Is my code falling in wrong memory location.I'm loading my kernel at address 0000:1000 and size of kernel is between 26 and 27k.

Is it something to do with compiler gcc .I'm including all header and implementation files in one main file and then compiling the main file to get all the files be compiled.


IS it something to do with linker. the command i'm using to link is given in problem 1)

You may say that there might be a bug in code but then why code works fine when i remove array or reduce its size.Why code works ok in one funtion even when i keep the array of 360 bytes and doesn't work when called from some other function.

Re:strange problem

Posted: Fri Dec 19, 2003 5:51 am
by Tim
shahzad wrote:Please tell me why size increased so much by adding just one function.
(i think it has something to do with linker script)
Alignment. This is normal and you shouldn't worry about it. When you added your new function, your code binary spilled over into another page, consisting of a bit of code followed by lots of zeroes. You should find that if you add another function, the file will stay the same size, and the new code will fill up these zeroes.

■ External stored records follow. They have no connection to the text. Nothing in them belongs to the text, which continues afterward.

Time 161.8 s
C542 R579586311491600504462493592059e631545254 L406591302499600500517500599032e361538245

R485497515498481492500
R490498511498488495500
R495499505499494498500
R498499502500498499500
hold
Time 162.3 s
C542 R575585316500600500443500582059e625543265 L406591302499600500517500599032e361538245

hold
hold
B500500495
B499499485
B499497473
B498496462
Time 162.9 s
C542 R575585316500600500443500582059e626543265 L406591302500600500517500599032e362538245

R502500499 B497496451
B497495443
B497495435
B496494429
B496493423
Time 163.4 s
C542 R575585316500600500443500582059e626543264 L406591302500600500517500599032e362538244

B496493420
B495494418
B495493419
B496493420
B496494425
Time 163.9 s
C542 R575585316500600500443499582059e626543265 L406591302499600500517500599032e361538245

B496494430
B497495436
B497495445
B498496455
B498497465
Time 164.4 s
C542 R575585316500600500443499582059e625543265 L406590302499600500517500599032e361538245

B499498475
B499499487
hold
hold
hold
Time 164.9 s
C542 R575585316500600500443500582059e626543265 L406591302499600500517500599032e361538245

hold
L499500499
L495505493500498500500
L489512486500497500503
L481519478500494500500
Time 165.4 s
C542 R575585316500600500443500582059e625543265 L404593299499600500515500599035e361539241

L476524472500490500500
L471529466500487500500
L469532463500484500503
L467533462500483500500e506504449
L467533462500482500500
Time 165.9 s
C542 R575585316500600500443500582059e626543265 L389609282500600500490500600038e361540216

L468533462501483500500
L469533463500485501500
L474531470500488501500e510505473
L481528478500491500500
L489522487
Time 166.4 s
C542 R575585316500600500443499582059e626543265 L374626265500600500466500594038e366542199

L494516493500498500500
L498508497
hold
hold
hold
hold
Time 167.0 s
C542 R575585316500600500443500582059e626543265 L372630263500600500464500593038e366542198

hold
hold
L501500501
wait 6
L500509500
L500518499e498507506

"But why do I need this?!", you ask. "Isn't it a big waste of space?". Well, yes, it wastes space slightly. But alignment is good for two reasons:
  • It lets you apply separate protection to each code or data page. If the whole image was lumped together, then you wouldn't be able to apply page-based protection where it mattered. You'd get data going into code pages, or vice versa. So aligning whole sections to PAGE_SIZE (i.e. 4096 bytes) is good.
  • It allows for more efficient use of the processor's cache. The cache stores code or data in chunks of a certain size. If you can get one function, or block of data, into one chunk it's going to be more efficient. If two functions share a chunk, as they would if they weren't aligned, performance would go down. So alignment by the CPU's cache line size is also good.
...
You may say that there might be a bug in code but then why code works fine when i remove array or reduce the its size.Why code works ok in one funtion even when i keep the array of 360 bytes and doesn't work when called from some other function.
Wellllll... it sounds like either a coding error or a loading error. If this was regular programming I'd say, "you've overrun an array somewhere and you're writing over memory you shouldn't".

So things to check are:
  • Your loader is loading enough data
  • You loader is loading to the right place
  • All the hard-coded addresses are correct
  • Your floppy driver is reading data to the right place
  • Your floppy driver isn't reading too much data
  • Your DMA physical address is right
Things you could try are:
  • Moving this 360-byte array somewhere else in memory (put it in a different source file or something)
  • Using a different physical address for your DMA buffer
  • Using a different virtual address for the memory the floppy driver writes to
  • Applying protection to the code and data in the kernel. I caught quite a few bugs by making the code pages read-only, and by putting no-access pages at the beginning and end of vital structures (e.g. kernel stacks).

Re:strange problem

Posted: Fri Dec 19, 2003 7:50 am
by Pype.Clicker
when a strange problem occur involving an array, the following question pops up in my mind:
"where is the array, after all".

Knowing where it is help you understanding what could occur if you're overflowing its bounds... Especially for local variable arrays (which are kept on the stack), very weird things may occur -- including jump-to-wastelands.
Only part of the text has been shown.